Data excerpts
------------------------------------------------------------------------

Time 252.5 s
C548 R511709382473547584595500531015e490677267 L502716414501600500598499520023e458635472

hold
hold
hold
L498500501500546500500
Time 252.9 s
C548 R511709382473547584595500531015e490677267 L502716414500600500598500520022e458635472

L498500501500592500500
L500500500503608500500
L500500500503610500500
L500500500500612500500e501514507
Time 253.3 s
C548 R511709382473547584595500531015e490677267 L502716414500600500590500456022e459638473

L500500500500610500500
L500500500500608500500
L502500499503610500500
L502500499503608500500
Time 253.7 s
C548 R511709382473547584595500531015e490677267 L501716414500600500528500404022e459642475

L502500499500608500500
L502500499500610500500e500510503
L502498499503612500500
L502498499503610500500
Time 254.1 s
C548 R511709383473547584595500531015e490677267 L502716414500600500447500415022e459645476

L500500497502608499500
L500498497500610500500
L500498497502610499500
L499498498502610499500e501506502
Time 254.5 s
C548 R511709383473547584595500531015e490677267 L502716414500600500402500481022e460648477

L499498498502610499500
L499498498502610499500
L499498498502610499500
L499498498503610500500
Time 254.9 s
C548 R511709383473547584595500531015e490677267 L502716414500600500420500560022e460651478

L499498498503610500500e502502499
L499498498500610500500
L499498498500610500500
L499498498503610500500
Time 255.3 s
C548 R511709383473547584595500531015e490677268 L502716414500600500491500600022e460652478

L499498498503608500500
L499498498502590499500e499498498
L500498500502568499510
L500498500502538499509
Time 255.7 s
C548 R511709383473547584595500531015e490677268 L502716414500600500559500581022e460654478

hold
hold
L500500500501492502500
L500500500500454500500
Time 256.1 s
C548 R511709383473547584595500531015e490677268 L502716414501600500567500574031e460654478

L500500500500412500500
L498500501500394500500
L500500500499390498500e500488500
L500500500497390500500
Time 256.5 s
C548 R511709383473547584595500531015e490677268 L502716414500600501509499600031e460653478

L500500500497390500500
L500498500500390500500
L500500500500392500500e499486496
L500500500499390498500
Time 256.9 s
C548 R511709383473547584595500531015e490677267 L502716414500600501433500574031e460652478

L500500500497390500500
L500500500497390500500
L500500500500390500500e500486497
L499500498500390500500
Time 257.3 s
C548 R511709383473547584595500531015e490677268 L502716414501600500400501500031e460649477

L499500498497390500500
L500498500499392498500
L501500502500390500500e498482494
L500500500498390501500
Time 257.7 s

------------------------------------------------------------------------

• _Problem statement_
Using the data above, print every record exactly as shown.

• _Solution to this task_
Time 252.5 s
C548 R511709382473547584595500531015e490677267 L502716414501600500598499520023e458635472

hold
hold
hold
L498500501500546500500
Time 252.9 s
C548 R511709382473547584595500531015e490677267 L502716414500600500598500520022e458635472

L498500501500592500500
L500500500503608500500
L500500500503610500500
L500500500500612500500e501514507
Time 253.3 s
C548 R511709382473547584595500531015e490677267 L502716414500600500590500456022e459638473

L500500500500610500500
L500500500500608500500
L502500499503610500500
L502500499503608500500
Time 253.7 s
C548 R511709382473547584595500531015e490677267 L501716414500600500528500404022e459642475

L502500499500608500500
L502500499500610500500e500510503
L502498499503612500500
L502498499503610500500
Time 254.1 s
C548 R511709383473547584595500531015e490677267 L502716414500600500447500415022e459645476

L500500497502608499500
L500498497500610500500
L500498497502610499500
L499498498502610499500e501506502
Time 254.5 s
C548 R511709383473547584595500531015e490677267 L502716414500600500402500481022e460648477

L499498498502610499500
L499498498502610499500
L499498498502610499500
L499498498503610500500
Time 254.9 s
C548 R511709383473547584595500531015e490677267 L502716414500600500420500560022e460651478

L499498498503610500500e502502499
L499498498500610500500
L499498498500610500500
L499498498503610500500
Time 255.3 s
C548 R511709383473547584595500531015e490677268 L502716414500600500491500600022e460652478

L499498498503608500500
L499498498502590499500e499498498
L500498500502568499510
L500498500502538499509
Time 255.7 s
C548 R511709383473547584595500531015e490677268 L502716414500600500559500581022e460654478

hold
hold
L500500500501492502500
L500500500500454500500
Time 256.1 s
C548 R511709383473547584595500531015e490677268 L502716414501600500567500574031e460654478

L500500500500412500500
L498500501500394500500
L500500500499390498500e500488500
L500500500497390500500
Time 256.5 s
C548 R511709383473547584595500531015e490677268 L502716414500600501509499600031e460653478

L500500500497390500500
L500498500500390500500
L500500500500392500500e499486496
L500500500499390498500
Time 256.9 s
C548 R511709383473547584595500531015e490677267 L502716414500600501433500574031e460652478

L500500500497390500500
L500500500497390500500
L500500500500390500500e500486497
L499500498500390500500
Time 257.3 s
C548 R511709383473547584595500531015e490677268 L502716414501600500400501500031e460649477

L499500498497390500500
L500498500499392498500
L501500502500390500500e498482494
L500500500498390501500
Time 257.7 s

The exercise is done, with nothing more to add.